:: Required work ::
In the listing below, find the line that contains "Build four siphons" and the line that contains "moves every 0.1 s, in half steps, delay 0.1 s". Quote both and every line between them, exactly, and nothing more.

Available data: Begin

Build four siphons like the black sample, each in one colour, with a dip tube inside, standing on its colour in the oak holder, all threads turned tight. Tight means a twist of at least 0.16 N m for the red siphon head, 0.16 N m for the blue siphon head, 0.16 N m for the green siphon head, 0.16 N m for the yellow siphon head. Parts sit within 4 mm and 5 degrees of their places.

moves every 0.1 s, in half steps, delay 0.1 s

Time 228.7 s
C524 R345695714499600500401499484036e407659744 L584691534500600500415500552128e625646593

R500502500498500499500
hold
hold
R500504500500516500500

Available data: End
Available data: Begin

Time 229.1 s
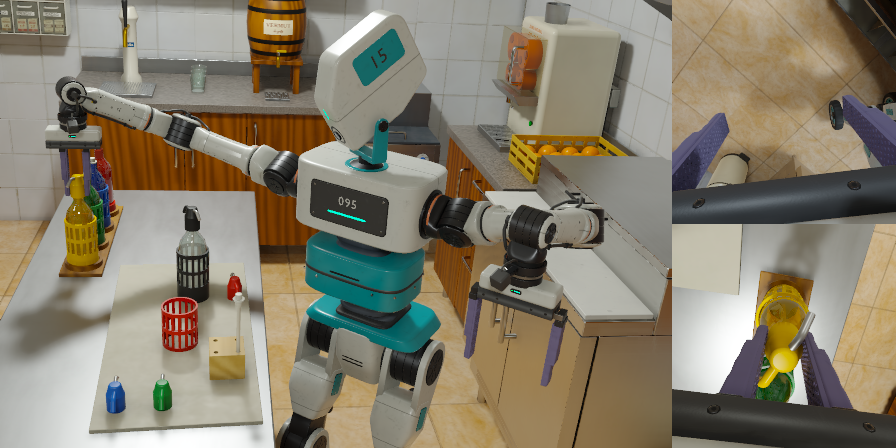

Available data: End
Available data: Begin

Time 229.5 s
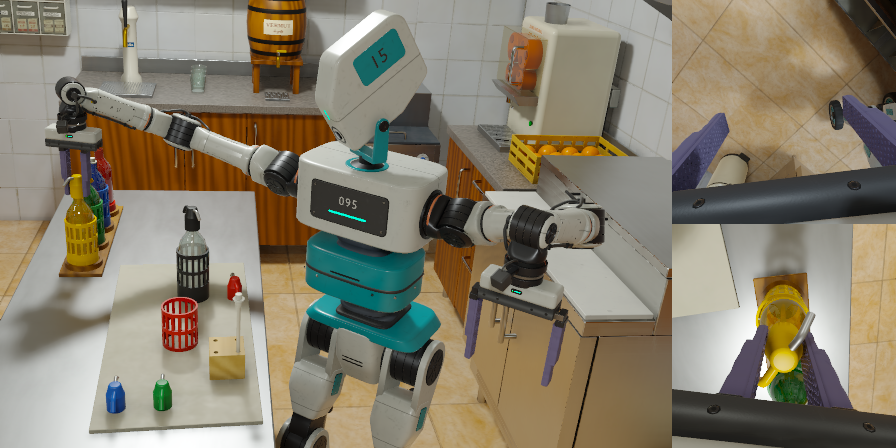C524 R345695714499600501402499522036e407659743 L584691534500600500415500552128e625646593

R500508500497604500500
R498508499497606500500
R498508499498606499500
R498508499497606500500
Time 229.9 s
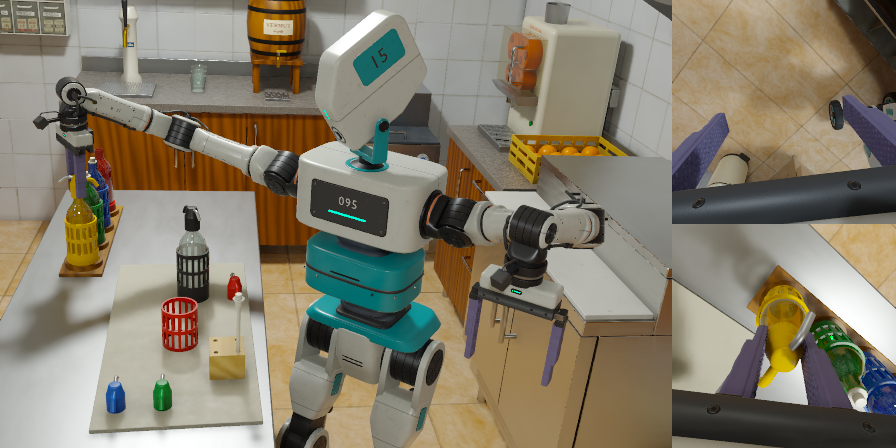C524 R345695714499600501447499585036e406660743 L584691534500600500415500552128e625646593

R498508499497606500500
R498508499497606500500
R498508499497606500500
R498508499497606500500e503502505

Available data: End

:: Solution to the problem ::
Build four siphons like the black sample, each in one colour, with a dip tube inside, standing on its colour in the oak holder, all threads turned tight. Tight means a twist of at least 0.16 N m for the red siphon head, 0.16 N m for the blue siphon head, 0.16 N m for the green siphon head, 0.16 N m for the yellow siphon head. Parts sit within 4 mm and 5 degrees of their places.

moves every 0.1 s, in half steps, delay 0.1 s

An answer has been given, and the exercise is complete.